Search code examples
pythonnumpymeanmedian

Running or sliding median, mean and standard deviation


I am trying to calculate the running median, mean and std of a large array. I know how to calculate the running mean as below:

def running_mean(x, N):
    cumsum = np.cumsum(np.insert(x, 0, 0))
    return (cumsum[N:] - cumsum[:-N]) / float(N)

This works very efficiently. But I do not quite understand why (cumsum[N:] - cumsum[:-N]) / float(N) can give the mean value (I borrowed from someome else).

I tried to add another return sentence to calculate the median, but it does not do what I want.

return (cumsum[N:] - cumsum[:-N]) / float(N), np.median(cumsum[N:] - cumsum[:-N])

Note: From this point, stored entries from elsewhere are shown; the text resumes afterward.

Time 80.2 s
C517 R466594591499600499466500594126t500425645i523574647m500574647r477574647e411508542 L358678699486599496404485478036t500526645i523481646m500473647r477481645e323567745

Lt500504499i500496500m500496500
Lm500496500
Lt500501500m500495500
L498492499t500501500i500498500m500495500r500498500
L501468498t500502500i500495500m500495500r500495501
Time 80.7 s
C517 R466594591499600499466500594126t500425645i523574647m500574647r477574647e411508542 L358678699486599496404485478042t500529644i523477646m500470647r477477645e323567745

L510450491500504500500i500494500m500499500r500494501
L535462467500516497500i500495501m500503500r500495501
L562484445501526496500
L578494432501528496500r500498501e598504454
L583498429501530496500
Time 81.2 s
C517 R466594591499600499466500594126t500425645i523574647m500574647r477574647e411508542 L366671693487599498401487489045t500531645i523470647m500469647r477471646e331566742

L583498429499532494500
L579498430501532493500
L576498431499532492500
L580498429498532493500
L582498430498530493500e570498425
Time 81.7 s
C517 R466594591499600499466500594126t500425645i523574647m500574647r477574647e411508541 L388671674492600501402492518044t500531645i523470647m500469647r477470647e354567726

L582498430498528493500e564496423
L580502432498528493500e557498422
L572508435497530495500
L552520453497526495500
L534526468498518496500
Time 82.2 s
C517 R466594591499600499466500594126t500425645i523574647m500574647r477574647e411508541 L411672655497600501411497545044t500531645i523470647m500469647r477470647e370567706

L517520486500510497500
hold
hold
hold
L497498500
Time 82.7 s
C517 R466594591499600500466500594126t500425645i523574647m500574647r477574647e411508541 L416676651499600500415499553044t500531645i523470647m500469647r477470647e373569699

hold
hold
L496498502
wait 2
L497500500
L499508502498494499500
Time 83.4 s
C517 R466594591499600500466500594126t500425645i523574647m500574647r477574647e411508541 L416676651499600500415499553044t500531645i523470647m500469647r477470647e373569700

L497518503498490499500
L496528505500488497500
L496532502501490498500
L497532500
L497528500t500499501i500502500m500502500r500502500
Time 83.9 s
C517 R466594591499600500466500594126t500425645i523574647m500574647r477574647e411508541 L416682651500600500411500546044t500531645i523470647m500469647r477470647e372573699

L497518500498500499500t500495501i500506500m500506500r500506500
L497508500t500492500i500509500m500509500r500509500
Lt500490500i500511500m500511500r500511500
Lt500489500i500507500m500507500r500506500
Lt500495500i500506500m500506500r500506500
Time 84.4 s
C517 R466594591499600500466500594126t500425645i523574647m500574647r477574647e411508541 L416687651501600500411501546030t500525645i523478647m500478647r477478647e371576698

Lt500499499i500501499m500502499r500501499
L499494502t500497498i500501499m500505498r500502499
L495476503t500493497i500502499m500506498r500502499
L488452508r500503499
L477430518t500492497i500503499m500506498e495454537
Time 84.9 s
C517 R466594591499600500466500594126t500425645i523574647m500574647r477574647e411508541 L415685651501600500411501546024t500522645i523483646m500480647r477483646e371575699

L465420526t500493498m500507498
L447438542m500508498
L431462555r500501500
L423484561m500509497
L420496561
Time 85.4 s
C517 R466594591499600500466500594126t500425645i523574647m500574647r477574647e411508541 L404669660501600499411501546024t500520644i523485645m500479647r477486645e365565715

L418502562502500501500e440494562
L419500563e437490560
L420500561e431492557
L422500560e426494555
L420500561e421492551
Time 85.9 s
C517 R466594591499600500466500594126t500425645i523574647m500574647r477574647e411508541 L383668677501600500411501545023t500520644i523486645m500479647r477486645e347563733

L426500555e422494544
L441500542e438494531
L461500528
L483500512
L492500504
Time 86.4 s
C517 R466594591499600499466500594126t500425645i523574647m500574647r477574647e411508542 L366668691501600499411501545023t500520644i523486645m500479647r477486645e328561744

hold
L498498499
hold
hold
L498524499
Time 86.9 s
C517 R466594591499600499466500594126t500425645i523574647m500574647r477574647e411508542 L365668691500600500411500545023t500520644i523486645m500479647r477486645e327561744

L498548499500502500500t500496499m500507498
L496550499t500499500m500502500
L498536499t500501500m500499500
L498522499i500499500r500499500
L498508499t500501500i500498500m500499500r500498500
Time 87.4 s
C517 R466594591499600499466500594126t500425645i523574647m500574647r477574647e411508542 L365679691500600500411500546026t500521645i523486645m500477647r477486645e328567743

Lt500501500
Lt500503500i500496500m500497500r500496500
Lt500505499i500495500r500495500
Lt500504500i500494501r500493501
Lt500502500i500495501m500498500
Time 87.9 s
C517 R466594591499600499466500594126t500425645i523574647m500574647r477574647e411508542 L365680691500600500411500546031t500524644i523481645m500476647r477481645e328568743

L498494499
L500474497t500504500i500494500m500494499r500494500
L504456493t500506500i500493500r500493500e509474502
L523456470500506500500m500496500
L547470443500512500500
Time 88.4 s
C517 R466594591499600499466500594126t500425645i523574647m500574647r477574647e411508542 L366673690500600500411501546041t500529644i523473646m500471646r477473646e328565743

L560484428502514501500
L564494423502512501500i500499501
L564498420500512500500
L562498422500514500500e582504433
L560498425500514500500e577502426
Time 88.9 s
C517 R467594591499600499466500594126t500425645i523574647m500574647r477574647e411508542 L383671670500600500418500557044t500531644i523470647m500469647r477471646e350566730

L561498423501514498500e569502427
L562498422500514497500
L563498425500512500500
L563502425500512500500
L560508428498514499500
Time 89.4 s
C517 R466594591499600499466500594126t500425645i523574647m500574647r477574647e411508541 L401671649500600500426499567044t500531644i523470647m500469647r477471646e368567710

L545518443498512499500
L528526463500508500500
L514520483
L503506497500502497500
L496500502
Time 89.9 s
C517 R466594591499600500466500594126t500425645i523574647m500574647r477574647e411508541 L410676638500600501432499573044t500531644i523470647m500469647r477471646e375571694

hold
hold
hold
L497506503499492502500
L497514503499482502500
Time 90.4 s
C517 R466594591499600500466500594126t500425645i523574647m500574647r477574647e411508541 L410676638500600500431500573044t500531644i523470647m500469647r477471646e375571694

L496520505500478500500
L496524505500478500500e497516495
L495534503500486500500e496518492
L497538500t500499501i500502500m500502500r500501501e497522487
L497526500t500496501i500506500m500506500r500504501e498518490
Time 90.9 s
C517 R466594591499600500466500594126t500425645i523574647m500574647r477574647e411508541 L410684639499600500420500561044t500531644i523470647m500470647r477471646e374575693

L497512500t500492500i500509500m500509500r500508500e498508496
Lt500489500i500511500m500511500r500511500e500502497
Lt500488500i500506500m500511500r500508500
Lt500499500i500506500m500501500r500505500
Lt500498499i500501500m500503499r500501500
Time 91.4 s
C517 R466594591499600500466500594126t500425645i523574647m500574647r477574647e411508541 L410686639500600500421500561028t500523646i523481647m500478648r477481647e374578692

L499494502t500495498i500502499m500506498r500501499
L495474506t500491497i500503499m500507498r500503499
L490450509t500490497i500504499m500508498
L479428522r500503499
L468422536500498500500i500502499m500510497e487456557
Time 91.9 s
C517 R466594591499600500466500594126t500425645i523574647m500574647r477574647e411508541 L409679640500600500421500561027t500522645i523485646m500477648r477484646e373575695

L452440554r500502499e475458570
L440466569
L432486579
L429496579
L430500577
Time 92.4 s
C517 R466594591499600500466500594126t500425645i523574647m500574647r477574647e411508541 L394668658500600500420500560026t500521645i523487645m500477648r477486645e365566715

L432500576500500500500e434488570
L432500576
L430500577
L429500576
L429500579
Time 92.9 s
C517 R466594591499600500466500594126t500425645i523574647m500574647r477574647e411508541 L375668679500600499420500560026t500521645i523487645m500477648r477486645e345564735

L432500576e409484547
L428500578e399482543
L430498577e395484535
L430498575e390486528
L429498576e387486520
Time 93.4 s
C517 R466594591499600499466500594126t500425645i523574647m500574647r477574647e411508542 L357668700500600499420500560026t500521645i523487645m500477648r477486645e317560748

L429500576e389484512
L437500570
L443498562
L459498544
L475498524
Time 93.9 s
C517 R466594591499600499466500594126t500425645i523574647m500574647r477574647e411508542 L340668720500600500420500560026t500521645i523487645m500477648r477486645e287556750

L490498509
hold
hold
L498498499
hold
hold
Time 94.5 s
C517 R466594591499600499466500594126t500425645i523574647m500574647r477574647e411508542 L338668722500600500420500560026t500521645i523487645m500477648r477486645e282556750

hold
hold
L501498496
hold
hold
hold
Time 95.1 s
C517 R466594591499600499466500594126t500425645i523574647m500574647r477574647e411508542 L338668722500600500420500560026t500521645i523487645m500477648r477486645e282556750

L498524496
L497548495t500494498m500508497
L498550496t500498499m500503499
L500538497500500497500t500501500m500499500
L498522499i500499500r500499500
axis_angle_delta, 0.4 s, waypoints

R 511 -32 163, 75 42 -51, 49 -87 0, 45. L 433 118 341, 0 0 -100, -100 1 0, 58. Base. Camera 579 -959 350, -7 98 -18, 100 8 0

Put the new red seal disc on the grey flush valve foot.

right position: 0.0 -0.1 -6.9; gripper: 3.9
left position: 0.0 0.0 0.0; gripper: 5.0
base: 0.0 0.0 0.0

Does anyone offer me some hint to approach this problem? Thank you very much.

Huanian Zhang


Solution

  • That cumsum trick is specific to finding sum or average values and don't think you can extend it simply to get median and std values. One approach to perform a generic ufunc operation in a sliding/running window on a 1D array would be to create a series of 1D sliding windows-based indices stacked as a 2D array and then apply the ufunc along the stacking axis. For getting those indices, you can use broadcasting.

    Thus, for performing running mean, it would look like this -

    idx = np.arange(N) + np.arange(len(x)-N+1)[:,None]
    out = np.mean(x[idx],axis=1)
    

    For running median and std, just replace np.mean with np.median and np.std respectively.